Вельский – в чем-то (особенно в единоличном образе действий) натура иного склада. Но по внутренней сути – того же порядка, того же роста и размаха. Запредельно искренняя, страстная, самоотверженная, при этом биполярно (порой до абсурда) настроенная; тут тоже клокочет темперамент масштабного дерзновенного мыслителя: он устремлен всем существом в верховные эмпиреи, дабы оттуда, не щадя живота своего, заняться проповедью самодельного (“дома рощенного”) учения, нового Святого Благовествования, способного перекроить всю панораму земного бытия.

Ну, как говорится, чем же они не близнецы-братья? Разве монолог «Откровения» не мог быть вложен в уста главного персонажа Юрием Галансковым?

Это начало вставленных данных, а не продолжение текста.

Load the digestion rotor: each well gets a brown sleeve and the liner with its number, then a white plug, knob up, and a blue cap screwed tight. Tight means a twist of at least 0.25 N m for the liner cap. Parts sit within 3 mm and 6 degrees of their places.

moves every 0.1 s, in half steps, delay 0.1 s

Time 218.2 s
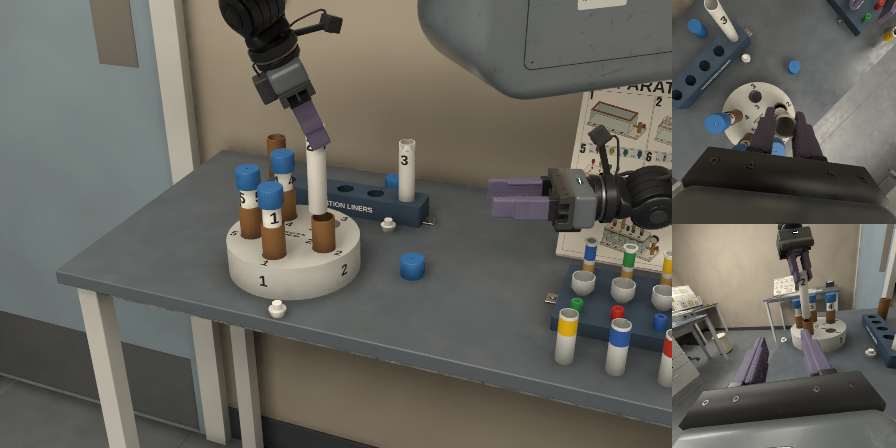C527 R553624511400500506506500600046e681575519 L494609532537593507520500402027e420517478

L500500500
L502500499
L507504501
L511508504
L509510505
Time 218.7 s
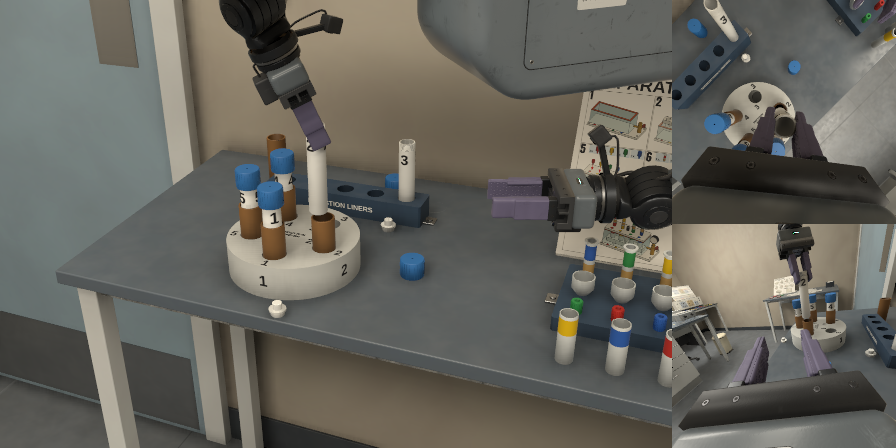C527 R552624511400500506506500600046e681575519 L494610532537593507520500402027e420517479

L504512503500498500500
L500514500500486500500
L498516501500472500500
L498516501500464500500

(Автор монолога, смею полагать, во многом разделяет искания Вельского, солидарен с ним в постановке ребром острейших, насущных, фундаментальных вопросов; но с не меньшей уверенностью можем мы утверждать: не слишком-то близки лично Автору неуёмные сумбурные метания Вельского из крайности в крайность, всякого рода маргинальные, максималистские его фантазмы, балансирующие на грани безумия, а то и за этой гранью. Так что Вельского незримо сопровождает всюду как бы личная тень Автора – сторонний пристальный наблюдатель, исполненный ясного ума и трезвой оценки всего происходящего, хотя ни малейшим намеком он этой оценки не выказывает, в поведение своего плода-изделия не вмешивается.)

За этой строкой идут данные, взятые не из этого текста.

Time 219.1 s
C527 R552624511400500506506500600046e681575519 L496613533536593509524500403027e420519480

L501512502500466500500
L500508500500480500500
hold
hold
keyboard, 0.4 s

Почти в самом начале данного очерка, коснувшись давней беседы Галанскова в больнице Дубровлага с коллегой-политзэком Вагиным, я уж отчетливо выявил (возможно, слишком скоропалительно) не просто родство душ, но и чуть ли не тождественность – между Галансковым и Вельским (в тандеме с Автором). То есть: четкость эта возникла еще задолго до того, как я получил доступ  непосредственно к тексту «Откровения». Когда же пять-шесть лет назад журнальные его оттиски предстали мне воочию и началось живое их прочтение, - как-то незаметно, не раз и не два, я и вовсе: стал ловить себя на иллюзии прямого контакта с Юрием. Именно тогда исподволь заронилось в уме и пустило реальный росток диковинное зернышко: а что, если написал это не кто-то, а он…?

С каждым новым днем новые догадки, соображения, зачастую внезапные, случайные, повели к тому, что росток всё глубже и прочней укоренялся в моем соблазненном сознании. Достаточно, казалось бы, позиции Юрия в «Фениксе-66»: открытым своим вызовом, предпосланным тексту «Откровения» и швыряемым в лицо Власти, он явно наводил след на самого себя – как на истинного автора сей крамолы. Прозрачно, с улыбкой озорства (что очень даже в его натуре и характере), Галансков словно бы намекал “органам”: не надо искать черную кошку в темной комнате, где этой кошки нет! И будто лез на рожон: "Вот он я! Хватайте, если посмеете!..".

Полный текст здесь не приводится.